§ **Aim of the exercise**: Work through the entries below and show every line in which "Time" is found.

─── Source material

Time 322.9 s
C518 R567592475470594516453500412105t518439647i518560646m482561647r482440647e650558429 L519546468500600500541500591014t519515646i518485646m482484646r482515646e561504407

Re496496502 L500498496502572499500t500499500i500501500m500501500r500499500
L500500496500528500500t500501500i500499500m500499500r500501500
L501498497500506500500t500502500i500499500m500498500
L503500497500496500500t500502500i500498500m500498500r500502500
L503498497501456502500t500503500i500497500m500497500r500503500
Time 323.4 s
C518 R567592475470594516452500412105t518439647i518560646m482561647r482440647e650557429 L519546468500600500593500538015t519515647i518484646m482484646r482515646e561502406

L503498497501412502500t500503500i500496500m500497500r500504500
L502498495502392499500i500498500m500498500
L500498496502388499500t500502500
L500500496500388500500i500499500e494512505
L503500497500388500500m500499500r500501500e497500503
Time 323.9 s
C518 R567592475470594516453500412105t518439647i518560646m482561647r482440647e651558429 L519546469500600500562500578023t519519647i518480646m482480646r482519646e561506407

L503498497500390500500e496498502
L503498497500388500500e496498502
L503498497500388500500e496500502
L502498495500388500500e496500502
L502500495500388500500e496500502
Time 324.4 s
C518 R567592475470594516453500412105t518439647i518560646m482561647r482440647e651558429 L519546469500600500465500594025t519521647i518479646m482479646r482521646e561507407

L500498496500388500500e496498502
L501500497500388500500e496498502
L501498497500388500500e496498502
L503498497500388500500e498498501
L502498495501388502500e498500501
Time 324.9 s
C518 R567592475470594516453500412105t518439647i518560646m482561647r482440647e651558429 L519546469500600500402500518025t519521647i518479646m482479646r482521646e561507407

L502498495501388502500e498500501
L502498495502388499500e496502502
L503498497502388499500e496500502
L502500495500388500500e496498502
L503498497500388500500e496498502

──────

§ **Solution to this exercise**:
Time 322.9 s
Time 323.4 s
Time 323.9 s
Time 324.4 s
Time 324.9 s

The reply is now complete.